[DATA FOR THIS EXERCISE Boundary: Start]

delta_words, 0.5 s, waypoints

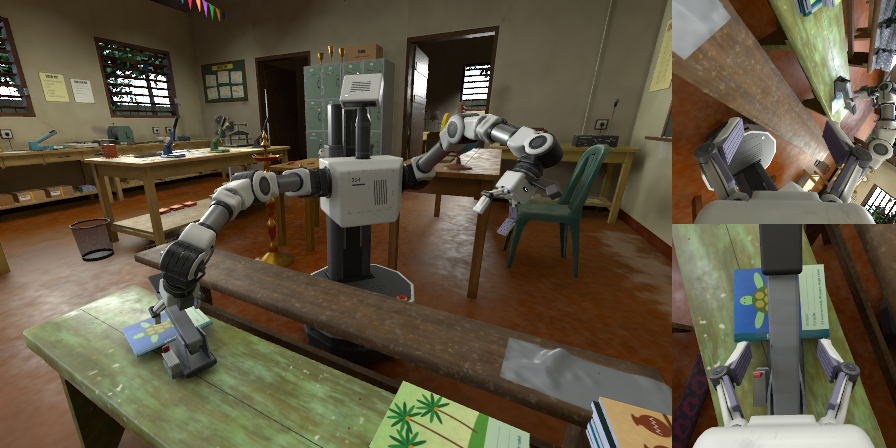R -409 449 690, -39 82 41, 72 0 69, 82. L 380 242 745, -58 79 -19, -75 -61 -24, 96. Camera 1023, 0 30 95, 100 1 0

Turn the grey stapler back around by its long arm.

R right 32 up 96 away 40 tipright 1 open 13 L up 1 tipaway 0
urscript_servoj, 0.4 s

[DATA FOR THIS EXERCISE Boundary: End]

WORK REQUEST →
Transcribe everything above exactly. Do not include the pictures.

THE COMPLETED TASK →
delta_words, 0.5 s, waypoints

R -409 449 690, -39 82 41, 72 0 69, 82. L 380 242 745, -58 79 -19, -75 -61 -24, 96. Camera 1023, 0 30 95, 100 1 0

Turn the grey stapler back around by its long arm.

R right 32 up 96 away 40 tipright 1 open 13 L up 1 tipaway 0
urscript_servoj, 0.4 s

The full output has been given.